Restaurants in Northern Virginia are already exploring whether local officials might relax some of the rules around outdoor dining.

Trae Lamond, owner of Chadwicks Restaurant in Old Town Alexandria, is thinking about his options. Without some flexibility, he may not be able to seat anyone at all during Phase One of reopening. Chadwicks’ has a small amount of sidewalk seating, but statewide rules require not only spacing tables six feet apart, but also keeping distance between patrons and pedestrians. That may prove impossible to arrange on the narrow streets of this historic city.

But he does have an alleyway next to the restaurant, and there’s a parking lot across the street that looks right onto the Alexandria waterfront. The city owns that lot, but Lamond is interested in working with officials to find creative solutions.

He’s also glad to have some extra time before the restrictions ease up, and he hopes to learn from businesses elsewhere in Virginia and around the country.

“I think it’s a blessing,” Lamond says, “Restaurant people are the most industrious … Tell us these are the guidelines and we will figure out how to make it work. But now … we also get to sit back and say … this is what those guys in X, Y and Z town have done. And this is what worked, and these are the pitfalls. I think it’s a huge benefit to us to have this kind of extra knowledge going in.”

The last thing he wants to do is reopen and then have people get sick.

Overall, he’s impressed with the ways restaurants are innovating to stay afloat. Chadwicks witnessed a swell of community support as they transitioned to exclusively take-out business — and benefited from flexible rules that allowed them to serve cocktails to-go.

“I guess people don’t know how to make a Margarita. And it’s been keeping us afloat,” Lamond says.

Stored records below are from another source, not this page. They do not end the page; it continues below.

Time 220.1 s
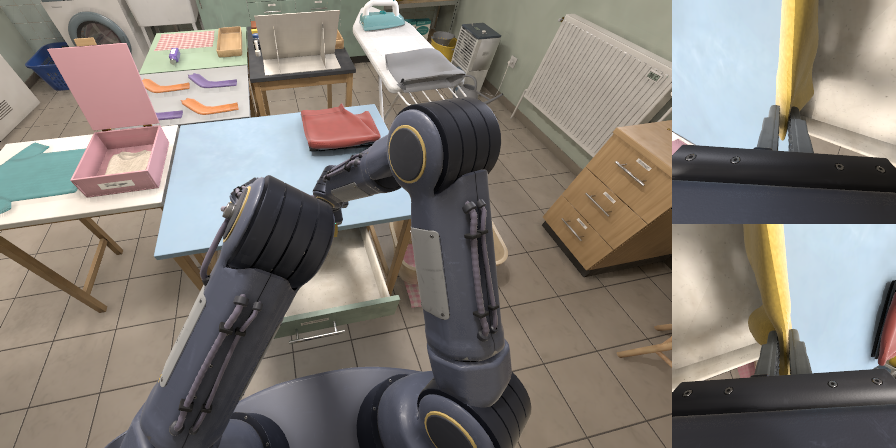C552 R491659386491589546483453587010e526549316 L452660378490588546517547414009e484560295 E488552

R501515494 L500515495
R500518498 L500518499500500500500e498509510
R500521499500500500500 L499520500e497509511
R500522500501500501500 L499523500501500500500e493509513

He compared his industry to a “cruiseliner-sized ship that’s gotten turned on a dime,” and says it couldn’t have happened without support from loyal customers and local governments willing to “change the rulebook in our favor.”

Further afield, where opening is already underway, restaurant owners are coming up with ideas they hope will gain traction.

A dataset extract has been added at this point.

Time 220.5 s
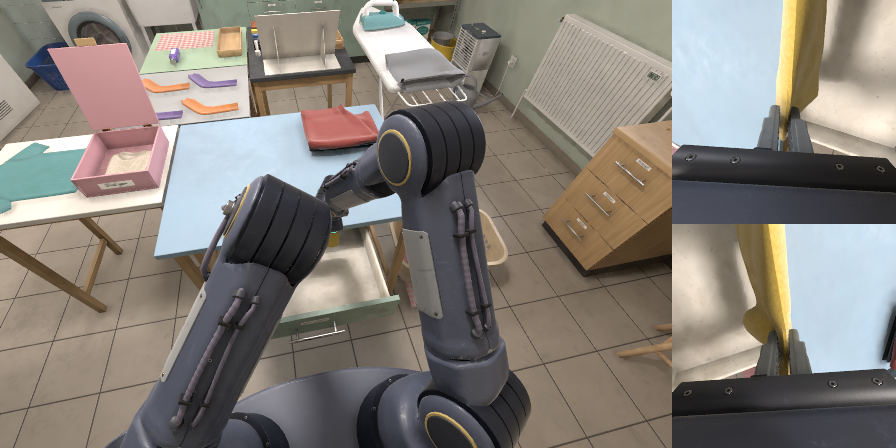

Cole Berlin, the owner of Fahrenheit 132 in Fredericksburg, says that under Phase One guidelines he can seat a fraction of the 180 guests his restaurant usually holds.

Berlin’s ideal plan involved the city closing the entire street to make room for tables — something others around the country have considered.

“We’re in a smaller city, it’s a one-way street … There’s five restaurants on the street. For us, it seemed like a huge win-win if we closed down the entire street,” he explains.

Berlin says the city was concerned about closing roads in the downtown area. But he still hopes officials will let restaurants take over the entire sidewalk, and then use barricades to convert street parking into a temporary walkway.

A spokesperson for the city of Fredericksburg confirmed this idea is on the table, and officials hope to make some decisions by next week.

“It would really expand our capability a ton,” Berlin says, which would make reopening a better business proposition.

He encouraged local governments everywhere to “think outside the box and close streets and let the restaurants get into those spaces. And then I guess maybe if somebody else does it, then maybe my city will follow suit.”

It remains to be seen whether these first-to-open restaurants will draw eager customers from D.C., Maryland and Northern Virginia. Anecdotally, Violino, Fahrenheit 132 and several other restaurants opening this weekend say most of their reservations are coming from loyal customers, not people flooding in from faraway areas.

Hannah Schuster is a reporter in the WAMU newsroom.

The story was updated with information on Warrenton’s plans to allow expanded outdoor dining.